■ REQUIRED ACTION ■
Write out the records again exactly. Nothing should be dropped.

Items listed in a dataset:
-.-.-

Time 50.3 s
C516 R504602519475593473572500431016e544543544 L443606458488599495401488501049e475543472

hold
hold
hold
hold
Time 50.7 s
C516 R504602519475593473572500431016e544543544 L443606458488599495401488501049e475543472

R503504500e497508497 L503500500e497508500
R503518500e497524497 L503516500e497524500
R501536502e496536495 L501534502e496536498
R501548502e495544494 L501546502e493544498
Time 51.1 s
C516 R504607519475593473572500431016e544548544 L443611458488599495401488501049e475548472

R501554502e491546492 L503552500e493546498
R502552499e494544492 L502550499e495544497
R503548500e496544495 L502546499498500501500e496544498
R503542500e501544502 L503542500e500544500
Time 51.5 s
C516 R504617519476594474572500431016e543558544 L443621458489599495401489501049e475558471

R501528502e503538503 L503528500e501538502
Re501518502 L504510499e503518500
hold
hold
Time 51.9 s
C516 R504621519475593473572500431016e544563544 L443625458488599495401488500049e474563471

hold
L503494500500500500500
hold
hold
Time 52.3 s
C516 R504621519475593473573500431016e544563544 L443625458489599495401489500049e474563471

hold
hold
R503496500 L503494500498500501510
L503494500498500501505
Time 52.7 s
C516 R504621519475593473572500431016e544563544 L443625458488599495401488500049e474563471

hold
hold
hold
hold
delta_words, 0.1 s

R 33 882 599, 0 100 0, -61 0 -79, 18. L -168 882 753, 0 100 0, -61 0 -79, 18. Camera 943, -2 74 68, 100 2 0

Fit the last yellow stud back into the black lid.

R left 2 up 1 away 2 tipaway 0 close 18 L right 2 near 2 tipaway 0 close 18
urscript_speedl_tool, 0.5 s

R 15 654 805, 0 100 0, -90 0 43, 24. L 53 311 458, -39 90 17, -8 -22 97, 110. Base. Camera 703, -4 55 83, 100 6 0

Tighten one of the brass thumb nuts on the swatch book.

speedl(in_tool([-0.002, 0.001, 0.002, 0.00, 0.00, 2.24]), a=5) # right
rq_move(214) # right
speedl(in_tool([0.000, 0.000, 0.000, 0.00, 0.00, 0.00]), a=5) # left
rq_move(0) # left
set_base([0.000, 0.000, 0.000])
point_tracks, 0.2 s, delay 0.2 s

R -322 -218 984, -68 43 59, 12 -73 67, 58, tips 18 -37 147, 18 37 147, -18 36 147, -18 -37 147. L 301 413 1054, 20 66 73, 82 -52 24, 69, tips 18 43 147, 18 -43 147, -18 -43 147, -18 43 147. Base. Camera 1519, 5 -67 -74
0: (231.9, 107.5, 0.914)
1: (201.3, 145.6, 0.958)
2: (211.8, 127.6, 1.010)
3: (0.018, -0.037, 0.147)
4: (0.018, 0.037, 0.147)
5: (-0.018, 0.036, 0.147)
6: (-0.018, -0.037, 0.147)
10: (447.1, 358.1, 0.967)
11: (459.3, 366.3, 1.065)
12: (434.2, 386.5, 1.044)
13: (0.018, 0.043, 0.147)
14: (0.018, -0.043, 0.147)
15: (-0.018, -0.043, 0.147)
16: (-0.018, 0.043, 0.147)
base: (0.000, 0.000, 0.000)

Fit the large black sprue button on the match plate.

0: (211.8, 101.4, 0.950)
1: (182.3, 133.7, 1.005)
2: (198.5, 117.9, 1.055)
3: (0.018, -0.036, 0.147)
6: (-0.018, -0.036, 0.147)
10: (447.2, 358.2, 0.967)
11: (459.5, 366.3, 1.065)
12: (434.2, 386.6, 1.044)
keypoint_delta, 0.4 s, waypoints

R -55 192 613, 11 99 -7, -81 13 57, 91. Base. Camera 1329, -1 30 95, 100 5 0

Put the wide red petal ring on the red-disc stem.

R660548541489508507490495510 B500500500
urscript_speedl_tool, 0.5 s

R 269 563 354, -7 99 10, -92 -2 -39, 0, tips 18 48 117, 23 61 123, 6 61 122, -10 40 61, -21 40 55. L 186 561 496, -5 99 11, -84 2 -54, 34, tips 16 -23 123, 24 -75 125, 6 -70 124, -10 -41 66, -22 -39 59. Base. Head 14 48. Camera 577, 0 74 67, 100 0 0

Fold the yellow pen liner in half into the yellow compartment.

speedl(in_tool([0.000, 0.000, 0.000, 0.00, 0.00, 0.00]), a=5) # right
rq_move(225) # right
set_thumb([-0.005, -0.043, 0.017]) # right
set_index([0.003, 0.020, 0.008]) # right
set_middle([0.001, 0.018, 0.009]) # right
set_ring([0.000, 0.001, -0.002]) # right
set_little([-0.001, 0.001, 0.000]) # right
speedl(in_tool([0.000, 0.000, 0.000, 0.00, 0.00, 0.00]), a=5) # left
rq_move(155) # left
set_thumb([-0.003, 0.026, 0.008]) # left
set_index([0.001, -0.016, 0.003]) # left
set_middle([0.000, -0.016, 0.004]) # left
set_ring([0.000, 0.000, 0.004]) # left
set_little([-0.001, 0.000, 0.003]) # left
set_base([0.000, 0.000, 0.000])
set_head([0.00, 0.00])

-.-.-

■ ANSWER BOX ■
Time 50.3 s
C516 R504602519475593473572500431016e544543544 L443606458488599495401488501049e475543472

hold
hold
hold
hold
Time 50.7 s
C516 R504602519475593473572500431016e544543544 L443606458488599495401488501049e475543472

R503504500e497508497 L503500500e497508500
R503518500e497524497 L503516500e497524500
R501536502e496536495 L501534502e496536498
R501548502e495544494 L501546502e493544498
Time 51.1 s
C516 R504607519475593473572500431016e544548544 L443611458488599495401488501049e475548472

R501554502e491546492 L503552500e493546498
R502552499e494544492 L502550499e495544497
R503548500e496544495 L502546499498500501500e496544498
R503542500e501544502 L503542500e500544500
Time 51.5 s
C516 R504617519476594474572500431016e543558544 L443621458489599495401489501049e475558471

R501528502e503538503 L503528500e501538502
Re501518502 L504510499e503518500
hold
hold
Time 51.9 s
C516 R504621519475593473572500431016e544563544 L443625458488599495401488500049e474563471

hold
L503494500500500500500
hold
hold
Time 52.3 s
C516 R504621519475593473573500431016e544563544 L443625458489599495401489500049e474563471

hold
hold
R503496500 L503494500498500501510
L503494500498500501505
Time 52.7 s
C516 R504621519475593473572500431016e544563544 L443625458488599495401488500049e474563471

hold
hold
hold
hold
delta_words, 0.1 s

R 33 882 599, 0 100 0, -61 0 -79, 18. L -168 882 753, 0 100 0, -61 0 -79, 18. Camera 943, -2 74 68, 100 2 0

Fit the last yellow stud back into the black lid.

R left 2 up 1 away 2 tipaway 0 close 18 L right 2 near 2 tipaway 0 close 18
urscript_speedl_tool, 0.5 s

R 15 654 805, 0 100 0, -90 0 43, 24. L 53 311 458, -39 90 17, -8 -22 97, 110. Base. Camera 703, -4 55 83, 100 6 0

Tighten one of the brass thumb nuts on the swatch book.

speedl(in_tool([-0.002, 0.001, 0.002, 0.00, 0.00, 2.24]), a=5) # right
rq_move(214) # right
speedl(in_tool([0.000, 0.000, 0.000, 0.00, 0.00, 0.00]), a=5) # left
rq_move(0) # left
set_base([0.000, 0.000, 0.000])
point_tracks, 0.2 s, delay 0.2 s

R -322 -218 984, -68 43 59, 12 -73 67, 58, tips 18 -37 147, 18 37 147, -18 36 147, -18 -37 147. L 301 413 1054, 20 66 73, 82 -52 24, 69, tips 18 43 147, 18 -43 147, -18 -43 147, -18 43 147. Base. Camera 1519, 5 -67 -74
0: (231.9, 107.5, 0.914)
1: (201.3, 145.6, 0.958)
2: (211.8, 127.6, 1.010)
3: (0.018, -0.037, 0.147)
4: (0.018, 0.037, 0.147)
5: (-0.018, 0.036, 0.147)
6: (-0.018, -0.037, 0.147)
10: (447.1, 358.1, 0.967)
11: (459.3, 366.3, 1.065)
12: (434.2, 386.5, 1.044)
13: (0.018, 0.043, 0.147)
14: (0.018, -0.043, 0.147)
15: (-0.018, -0.043, 0.147)
16: (-0.018, 0.043, 0.147)
base: (0.000, 0.000, 0.000)

Fit the large black sprue button on the match plate.

0: (211.8, 101.4, 0.950)
1: (182.3, 133.7, 1.005)
2: (198.5, 117.9, 1.055)
3: (0.018, -0.036, 0.147)
6: (-0.018, -0.036, 0.147)
10: (447.2, 358.2, 0.967)
11: (459.5, 366.3, 1.065)
12: (434.2, 386.6, 1.044)
keypoint_delta, 0.4 s, waypoints

R -55 192 613, 11 99 -7, -81 13 57, 91. Base. Camera 1329, -1 30 95, 100 5 0

Put the wide red petal ring on the red-disc stem.

R660548541489508507490495510 B500500500
urscript_speedl_tool, 0.5 s

R 269 563 354, -7 99 10, -92 -2 -39, 0, tips 18 48 117, 23 61 123, 6 61 122, -10 40 61, -21 40 55. L 186 561 496, -5 99 11, -84 2 -54, 34, tips 16 -23 123, 24 -75 125, 6 -70 124, -10 -41 66, -22 -39 59. Base. Head 14 48. Camera 577, 0 74 67, 100 0 0

Fold the yellow pen liner in half into the yellow compartment.

speedl(in_tool([0.000, 0.000, 0.000, 0.00, 0.00, 0.00]), a=5) # right
rq_move(225) # right
set_thumb([-0.005, -0.043, 0.017]) # right
set_index([0.003, 0.020, 0.008]) # right
set_middle([0.001, 0.018, 0.009]) # right
set_ring([0.000, 0.001, -0.002]) # right
set_little([-0.001, 0.001, 0.000]) # right
speedl(in_tool([0.000, 0.000, 0.000, 0.00, 0.00, 0.00]), a=5) # left
rq_move(155) # left
set_thumb([-0.003, 0.026, 0.008]) # left
set_index([0.001, -0.016, 0.003]) # left
set_middle([0.000, -0.016, 0.004]) # left
set_ring([0.000, 0.000, 0.004]) # left
set_little([-0.001, 0.000, 0.003]) # left
set_base([0.000, 0.000, 0.000])
set_head([0.00, 0.00])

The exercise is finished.